Abstract:
Distortion models consisting of two forward and backward reciprocating planes that let a corrected image correspond to an uncorrected image for each scanning direction are constituted to let an uncorrected satellite image scanned by a reciprocating scanning sensor with scanning overlap or scanning underlap correspond to a corrected image after distortion correction, by means of a continuous mapping function on a 1:1 basis.

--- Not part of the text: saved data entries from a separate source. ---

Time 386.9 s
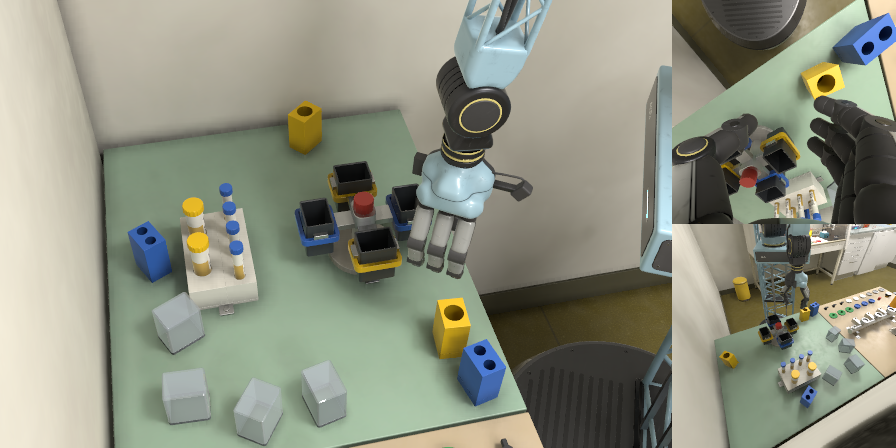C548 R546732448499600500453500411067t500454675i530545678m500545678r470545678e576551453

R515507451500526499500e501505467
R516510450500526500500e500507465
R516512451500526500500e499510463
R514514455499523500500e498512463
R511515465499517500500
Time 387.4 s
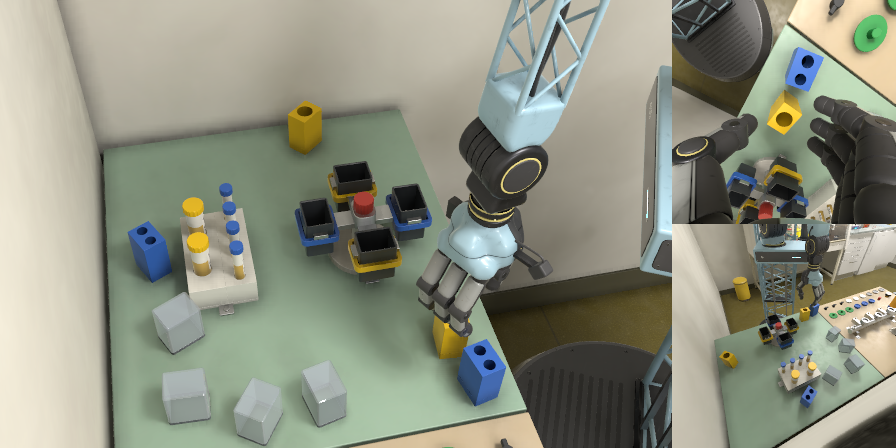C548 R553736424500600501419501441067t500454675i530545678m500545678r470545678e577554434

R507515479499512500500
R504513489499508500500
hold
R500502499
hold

It is determined whether each point on the corrected image is a point on an overlapping scan or on an underlapping scan or on a normal scan from the existence of a real point on the distortion models.

Description:
BACKGROUND OF THE INVENTION 
     1. Field of the Invention 
     This invention relates to an image correction processing method for a satellite image having geometric distortion, and more particularly to a correction processing method for the image obtained by a sensor TM (Thematic Mapper; optical sensor) mounted on the Landsat 4 Satellite. 
     2. Description of the Prior Art 
     Scanning error resulting from orbit and attitude fluctuation in the conventional satellite image is within the allowable error inside a model, and correcting scanning error is not taken into consideration because scanning is unidirectional scanning as typified by MSS (multispectral scanner) and resolution is as low as 2.7× when compared with a TM sensor. 

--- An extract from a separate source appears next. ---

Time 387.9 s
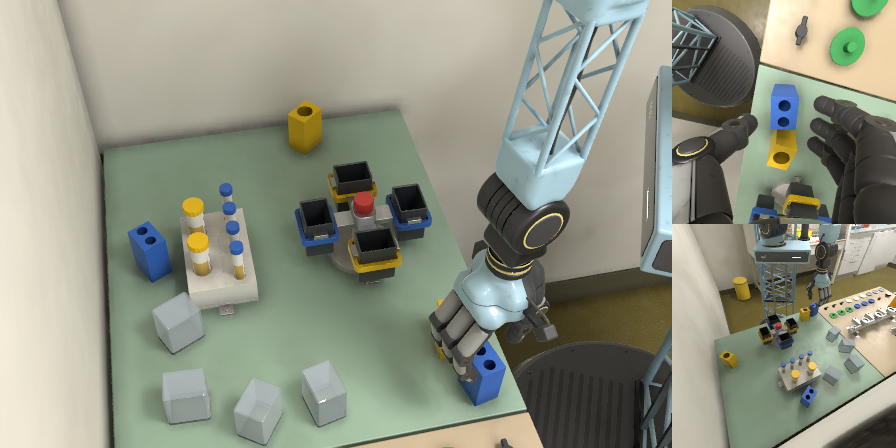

     Therefore, the prior art technique involves a problem in that in a model (mapping function) which gives correspondence between corrected image coordinates and uncorrected image coordinates; the mapping function is discontinued at the positions where a scanning error exists; hence, the image cannot be expressed at said error positions. 
     SUMMARY OF THE INVENTION 
     The present invention is directed to providing a correction processing method which can easily distinguish scanning distortion caused by overlap or underlap between points on the satellite image read by a reciprocating scanning sensor. 
     To accomplish the object described above, the present invention constitutes two uncorrected image coordinate systems for forward and backward scanning directions, respectively, in which the corrected image coordinates correspond to the uncorrected image coordinates for the scanning directions, and which carries out processing in such a manner that if no real point is found on either of the two uncorrected image coordinate systems for a point on the corrected image, the point is judged to be on an underlapping scan; or, if a real point is found on both uncorrected image coordinate systems, the point is judged to be on an overlapping scan; and finally, if a real point is found on only one of the two uncorrected image coordinate systems, the point is judged to be on a normal scan. 
    
    
     BRIEF DESCRIPTION OF THE DRAWINGS 
     FIG. 1 shows a conventional system representing a corrected image coordinate system and an uncorrected image coordinate system; 
     FIG. 2 shows the Landsat 4 Satellite schematically; 
     FIG. 3 shows coordinate systems of the present invention representing a corrected image coordinate system and two uncorrected image coordinate systems; and 
     FIG. 4 shows a flow chart for correction processing of the Landsat 4 Satellite TM image in accordance with the corresponding two-plane distortion model system. 
    
    
     DESCRIPTION OF THE PREFERRED EMBODIMENTS 
     First of all, we will consider the reason why conventional distortion correction systems can not judge and correct scanning error (overlapping scan 1 and underlapping scan 2 shown in FIG. 1) distortion with reference to FIGS. 1 and 2. FIG. 2 shows the outline of the Landsat 4 Satellite TM sensor. An oscillating scanning mirror 8 reciprocatingly scans the ground surface in the direction corresponding to that indicated by an arrow 9 to take photographs of the ground surface. The image obtained by photographing the ground surface exhibits differences between forward scanning 6 and backward scanning 7 due to the attitude fluctuation of the scanning mirror and satellite as represented by the corrected image coordinate system 4 in FIG. 1. The following processes (1) through (3) are carried out in order to correct the received image. 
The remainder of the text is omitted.